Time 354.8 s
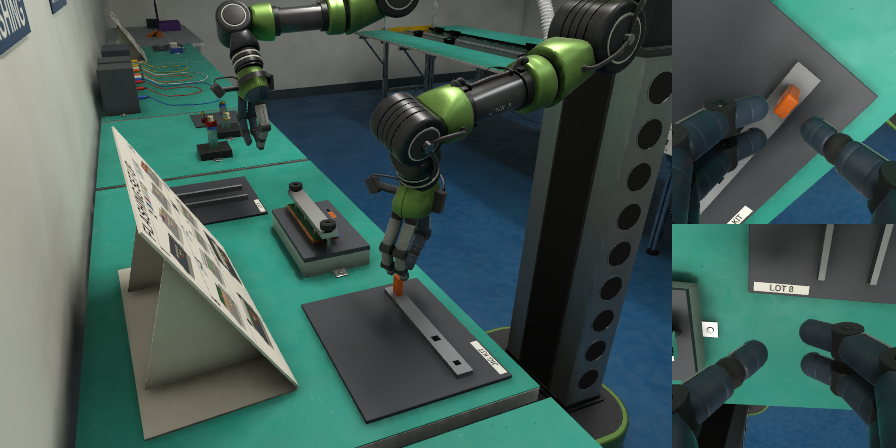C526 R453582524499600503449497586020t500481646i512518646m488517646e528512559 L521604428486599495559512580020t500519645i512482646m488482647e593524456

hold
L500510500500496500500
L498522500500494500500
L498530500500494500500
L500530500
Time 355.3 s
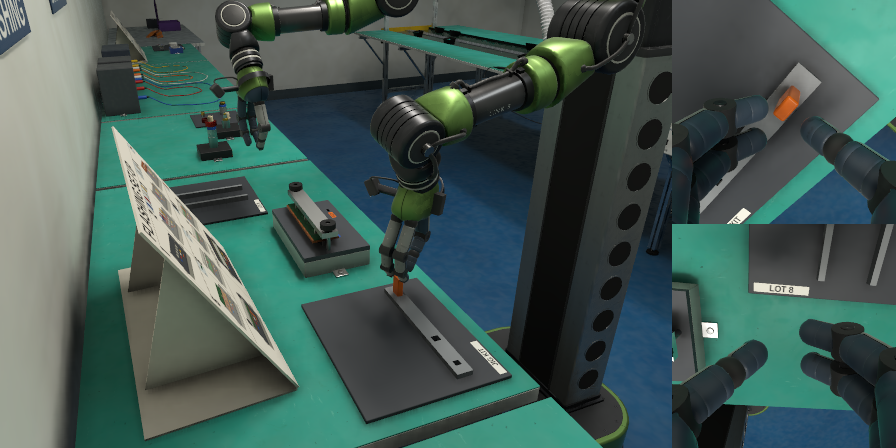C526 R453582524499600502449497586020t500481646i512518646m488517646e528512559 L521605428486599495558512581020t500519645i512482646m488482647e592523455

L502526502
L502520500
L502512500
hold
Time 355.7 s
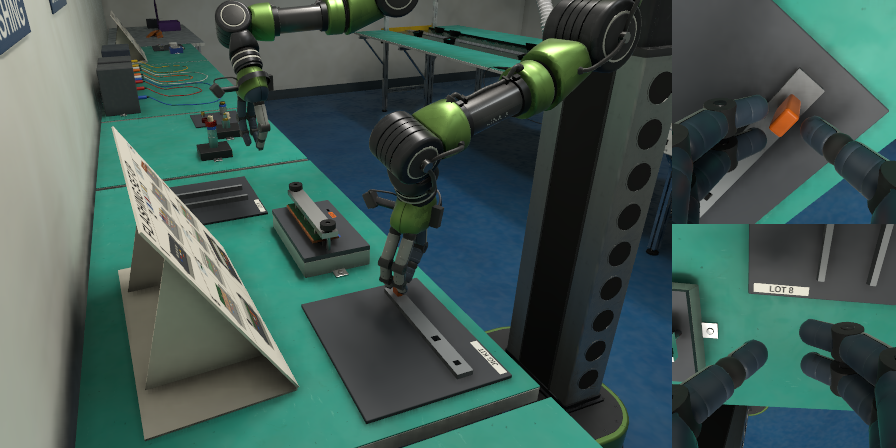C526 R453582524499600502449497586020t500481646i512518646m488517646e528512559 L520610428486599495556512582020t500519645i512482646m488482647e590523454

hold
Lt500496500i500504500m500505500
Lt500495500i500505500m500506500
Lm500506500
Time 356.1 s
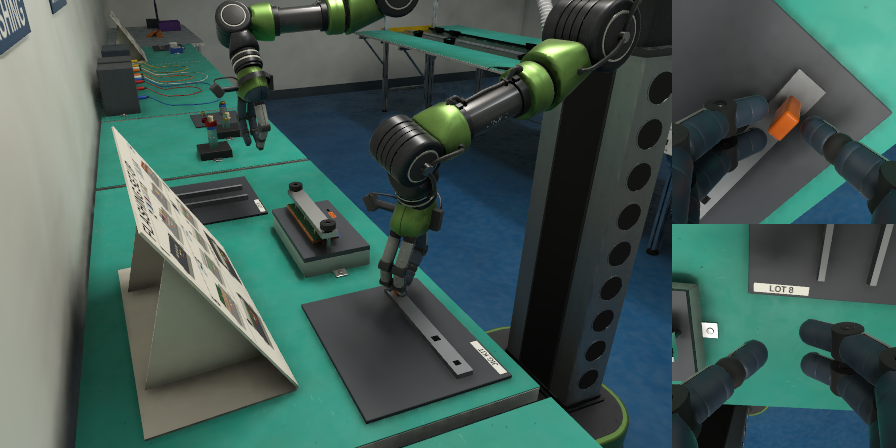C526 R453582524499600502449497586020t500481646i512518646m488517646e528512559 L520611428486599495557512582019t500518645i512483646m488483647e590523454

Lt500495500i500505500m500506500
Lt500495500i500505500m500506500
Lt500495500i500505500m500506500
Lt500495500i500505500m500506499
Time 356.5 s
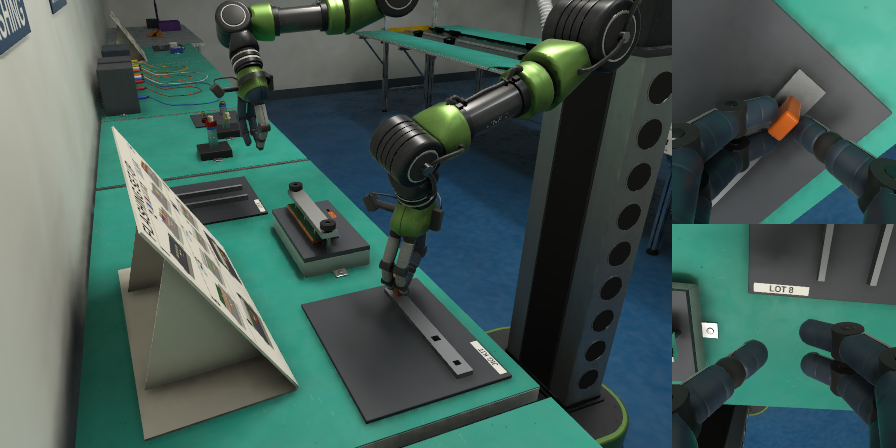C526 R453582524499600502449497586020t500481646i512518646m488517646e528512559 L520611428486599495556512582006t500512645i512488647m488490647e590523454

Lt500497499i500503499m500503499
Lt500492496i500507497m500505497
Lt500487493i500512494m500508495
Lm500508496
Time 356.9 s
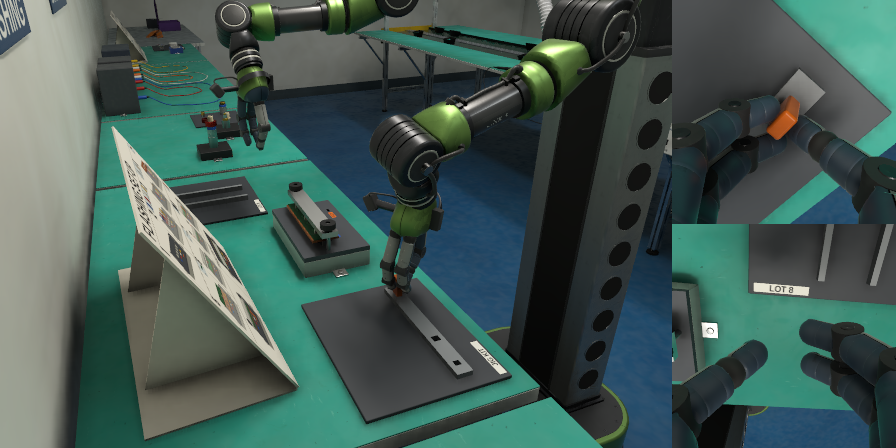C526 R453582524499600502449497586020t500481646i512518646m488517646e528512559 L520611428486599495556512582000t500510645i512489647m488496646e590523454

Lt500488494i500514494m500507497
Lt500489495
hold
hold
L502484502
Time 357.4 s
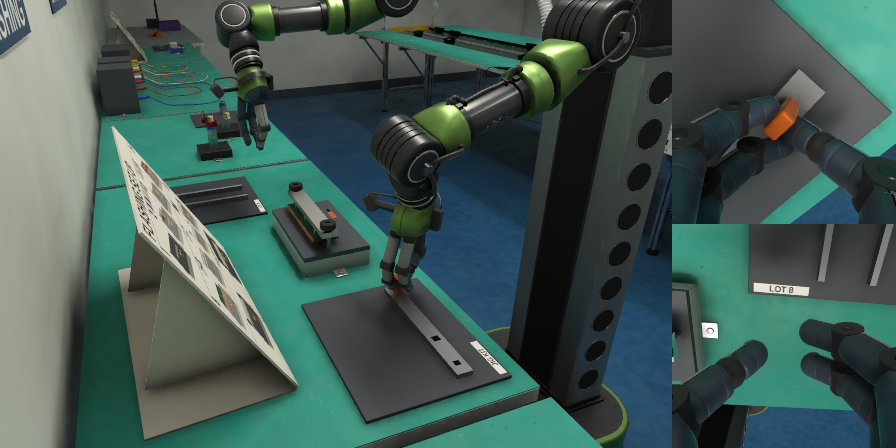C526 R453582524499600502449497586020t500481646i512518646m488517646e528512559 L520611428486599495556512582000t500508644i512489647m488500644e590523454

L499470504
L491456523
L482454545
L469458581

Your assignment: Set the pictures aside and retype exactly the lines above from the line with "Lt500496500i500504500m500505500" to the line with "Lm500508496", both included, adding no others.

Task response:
Lt500496500i500504500m500505500
Lt500495500i500505500m500506500
Lm500506500
Time 356.1 s
C526 R453582524499600502449497586020t500481646i512518646m488517646e528512559 L520611428486599495557512582019t500518645i512483646m488483647e590523454

Lt500495500i500505500m500506500
Lt500495500i500505500m500506500
Lt500495500i500505500m500506500
Lt500495500i500505500m500506499
Time 356.5 s
C526 R453582524499600502449497586020t500481646i512518646m488517646e528512559 L520611428486599495556512582006t500512645i512488647m488490647e590523454

Lt500497499i500503499m500503499
Lt500492496i500507497m500505497
Lt500487493i500512494m500508495
Lm500508496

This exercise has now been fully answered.